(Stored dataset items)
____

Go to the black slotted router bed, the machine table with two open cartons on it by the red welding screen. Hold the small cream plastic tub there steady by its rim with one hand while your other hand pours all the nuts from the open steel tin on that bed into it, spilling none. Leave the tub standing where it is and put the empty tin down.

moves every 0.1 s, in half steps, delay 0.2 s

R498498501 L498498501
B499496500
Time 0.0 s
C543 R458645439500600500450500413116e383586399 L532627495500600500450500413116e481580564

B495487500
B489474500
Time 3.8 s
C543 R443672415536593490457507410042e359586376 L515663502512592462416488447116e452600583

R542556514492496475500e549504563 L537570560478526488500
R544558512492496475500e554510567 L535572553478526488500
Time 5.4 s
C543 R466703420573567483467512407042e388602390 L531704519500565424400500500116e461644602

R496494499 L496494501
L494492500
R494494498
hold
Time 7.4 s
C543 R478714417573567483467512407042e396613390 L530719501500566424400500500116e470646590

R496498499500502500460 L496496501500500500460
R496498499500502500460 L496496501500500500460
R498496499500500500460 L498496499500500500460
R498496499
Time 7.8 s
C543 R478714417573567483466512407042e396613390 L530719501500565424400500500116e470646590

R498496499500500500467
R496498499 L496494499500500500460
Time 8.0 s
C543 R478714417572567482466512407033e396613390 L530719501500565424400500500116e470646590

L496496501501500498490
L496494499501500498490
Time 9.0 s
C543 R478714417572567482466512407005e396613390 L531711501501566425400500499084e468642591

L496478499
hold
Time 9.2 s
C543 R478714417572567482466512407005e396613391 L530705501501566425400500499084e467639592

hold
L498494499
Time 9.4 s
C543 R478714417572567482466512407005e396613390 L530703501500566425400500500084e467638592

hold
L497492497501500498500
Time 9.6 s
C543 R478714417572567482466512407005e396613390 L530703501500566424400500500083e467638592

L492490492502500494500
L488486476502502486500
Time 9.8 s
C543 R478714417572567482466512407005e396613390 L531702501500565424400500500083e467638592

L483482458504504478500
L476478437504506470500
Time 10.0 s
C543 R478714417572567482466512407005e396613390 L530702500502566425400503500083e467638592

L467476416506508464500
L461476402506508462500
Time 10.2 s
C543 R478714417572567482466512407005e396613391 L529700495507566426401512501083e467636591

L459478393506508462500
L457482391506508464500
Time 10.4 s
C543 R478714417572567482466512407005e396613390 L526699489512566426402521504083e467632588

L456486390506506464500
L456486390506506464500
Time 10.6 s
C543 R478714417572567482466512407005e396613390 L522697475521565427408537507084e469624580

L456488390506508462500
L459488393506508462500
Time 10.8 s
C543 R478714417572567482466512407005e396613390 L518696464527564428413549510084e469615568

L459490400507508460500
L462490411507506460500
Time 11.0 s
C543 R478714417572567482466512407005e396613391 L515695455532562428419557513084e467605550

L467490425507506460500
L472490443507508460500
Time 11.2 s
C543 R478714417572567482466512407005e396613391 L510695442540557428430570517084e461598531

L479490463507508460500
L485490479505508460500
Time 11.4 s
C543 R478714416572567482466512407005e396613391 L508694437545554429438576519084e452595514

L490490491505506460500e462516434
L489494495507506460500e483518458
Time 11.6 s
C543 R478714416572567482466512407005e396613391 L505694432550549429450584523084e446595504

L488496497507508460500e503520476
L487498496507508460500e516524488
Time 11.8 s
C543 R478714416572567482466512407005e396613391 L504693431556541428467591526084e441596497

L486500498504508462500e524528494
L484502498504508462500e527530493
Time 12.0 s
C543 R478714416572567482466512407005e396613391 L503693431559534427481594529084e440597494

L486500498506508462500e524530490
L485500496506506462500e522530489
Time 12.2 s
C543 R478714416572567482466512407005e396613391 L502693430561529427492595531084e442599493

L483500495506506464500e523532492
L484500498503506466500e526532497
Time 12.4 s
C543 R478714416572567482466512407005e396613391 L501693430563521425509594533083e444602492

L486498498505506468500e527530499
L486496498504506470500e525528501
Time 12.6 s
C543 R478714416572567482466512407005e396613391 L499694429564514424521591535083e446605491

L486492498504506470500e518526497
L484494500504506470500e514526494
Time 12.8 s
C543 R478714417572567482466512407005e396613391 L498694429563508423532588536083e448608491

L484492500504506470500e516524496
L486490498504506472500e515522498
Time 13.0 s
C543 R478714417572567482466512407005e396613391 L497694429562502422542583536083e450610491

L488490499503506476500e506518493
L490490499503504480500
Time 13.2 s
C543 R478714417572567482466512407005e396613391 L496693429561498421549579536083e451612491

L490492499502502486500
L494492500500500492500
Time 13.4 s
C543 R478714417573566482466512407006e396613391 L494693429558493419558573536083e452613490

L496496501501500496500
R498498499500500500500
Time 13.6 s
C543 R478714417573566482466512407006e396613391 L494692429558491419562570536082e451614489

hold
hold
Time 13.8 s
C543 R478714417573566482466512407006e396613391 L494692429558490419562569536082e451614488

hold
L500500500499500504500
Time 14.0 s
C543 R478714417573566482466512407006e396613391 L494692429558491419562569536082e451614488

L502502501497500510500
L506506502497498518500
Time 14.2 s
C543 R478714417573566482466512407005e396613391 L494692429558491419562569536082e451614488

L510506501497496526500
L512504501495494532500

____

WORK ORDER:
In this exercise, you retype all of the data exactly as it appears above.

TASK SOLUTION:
Go to the black slotted router bed, the machine table with two open cartons on it by the red welding screen. Hold the small cream plastic tub there steady by its rim with one hand while your other hand pours all the nuts from the open steel tin on that bed into it, spilling none. Leave the tub standing where it is and put the empty tin down.

moves every 0.1 s, in half steps, delay 0.2 s

R498498501 L498498501
B499496500
Time 0.0 s
C543 R458645439500600500450500413116e383586399 L532627495500600500450500413116e481580564

B495487500
B489474500
Time 3.8 s
C543 R443672415536593490457507410042e359586376 L515663502512592462416488447116e452600583

R542556514492496475500e549504563 L537570560478526488500
R544558512492496475500e554510567 L535572553478526488500
Time 5.4 s
C543 R466703420573567483467512407042e388602390 L531704519500565424400500500116e461644602

R496494499 L496494501
L494492500
R494494498
hold
Time 7.4 s
C543 R478714417573567483467512407042e396613390 L530719501500566424400500500116e470646590

R496498499500502500460 L496496501500500500460
R496498499500502500460 L496496501500500500460
R498496499500500500460 L498496499500500500460
R498496499
Time 7.8 s
C543 R478714417573567483466512407042e396613390 L530719501500565424400500500116e470646590

R498496499500500500467
R496498499 L496494499500500500460
Time 8.0 s
C543 R478714417572567482466512407033e396613390 L530719501500565424400500500116e470646590

L496496501501500498490
L496494499501500498490
Time 9.0 s
C543 R478714417572567482466512407005e396613390 L531711501501566425400500499084e468642591

L496478499
hold
Time 9.2 s
C543 R478714417572567482466512407005e396613391 L530705501501566425400500499084e467639592

hold
L498494499
Time 9.4 s
C543 R478714417572567482466512407005e396613390 L530703501500566425400500500084e467638592

hold
L497492497501500498500
Time 9.6 s
C543 R478714417572567482466512407005e396613390 L530703501500566424400500500083e467638592

L492490492502500494500
L488486476502502486500
Time 9.8 s
C543 R478714417572567482466512407005e396613390 L531702501500565424400500500083e467638592

L483482458504504478500
L476478437504506470500
Time 10.0 s
C543 R478714417572567482466512407005e396613390 L530702500502566425400503500083e467638592

L467476416506508464500
L461476402506508462500
Time 10.2 s
C543 R478714417572567482466512407005e396613391 L529700495507566426401512501083e467636591

L459478393506508462500
L457482391506508464500
Time 10.4 s
C543 R478714417572567482466512407005e396613390 L526699489512566426402521504083e467632588

L456486390506506464500
L456486390506506464500
Time 10.6 s
C543 R478714417572567482466512407005e396613390 L522697475521565427408537507084e469624580

L456488390506508462500
L459488393506508462500
Time 10.8 s
C543 R478714417572567482466512407005e396613390 L518696464527564428413549510084e469615568

L459490400507508460500
L462490411507506460500
Time 11.0 s
C543 R478714417572567482466512407005e396613391 L515695455532562428419557513084e467605550

L467490425507506460500
L472490443507508460500
Time 11.2 s
C543 R478714417572567482466512407005e396613391 L510695442540557428430570517084e461598531

L479490463507508460500
L485490479505508460500
Time 11.4 s
C543 R478714416572567482466512407005e396613391 L508694437545554429438576519084e452595514

L490490491505506460500e462516434
L489494495507506460500e483518458
Time 11.6 s
C543 R478714416572567482466512407005e396613391 L505694432550549429450584523084e446595504

L488496497507508460500e503520476
L487498496507508460500e516524488
Time 11.8 s
C543 R478714416572567482466512407005e396613391 L504693431556541428467591526084e441596497

L486500498504508462500e524528494
L484502498504508462500e527530493
Time 12.0 s
C543 R478714416572567482466512407005e396613391 L503693431559534427481594529084e440597494

L486500498506508462500e524530490
L485500496506506462500e522530489
Time 12.2 s
C543 R478714416572567482466512407005e396613391 L502693430561529427492595531084e442599493

L483500495506506464500e523532492
L484500498503506466500e526532497
Time 12.4 s
C543 R478714416572567482466512407005e396613391 L501693430563521425509594533083e444602492

L486498498505506468500e527530499
L486496498504506470500e525528501
Time 12.6 s
C543 R478714416572567482466512407005e396613391 L499694429564514424521591535083e446605491

L486492498504506470500e518526497
L484494500504506470500e514526494
Time 12.8 s
C543 R478714417572567482466512407005e396613391 L498694429563508423532588536083e448608491

L484492500504506470500e516524496
L486490498504506472500e515522498
Time 13.0 s
C543 R478714417572567482466512407005e396613391 L497694429562502422542583536083e450610491

L488490499503506476500e506518493
L490490499503504480500
Time 13.2 s
C543 R478714417572567482466512407005e396613391 L496693429561498421549579536083e451612491

L490492499502502486500
L494492500500500492500
Time 13.4 s
C543 R478714417573566482466512407006e396613391 L494693429558493419558573536083e452613490

L496496501501500496500
R498498499500500500500
Time 13.6 s
C543 R478714417573566482466512407006e396613391 L494692429558491419562570536082e451614489

hold
hold
Time 13.8 s
C543 R478714417573566482466512407006e396613391 L494692429558490419562569536082e451614488

hold
L500500500499500504500
Time 14.0 s
C543 R478714417573566482466512407006e396613391 L494692429558491419562569536082e451614488

L502502501497500510500
L506506502497498518500
Time 14.2 s
C543 R478714417573566482466512407005e396613391 L494692429558491419562569536082e451614488

L510506501497496526500
L512504501495494532500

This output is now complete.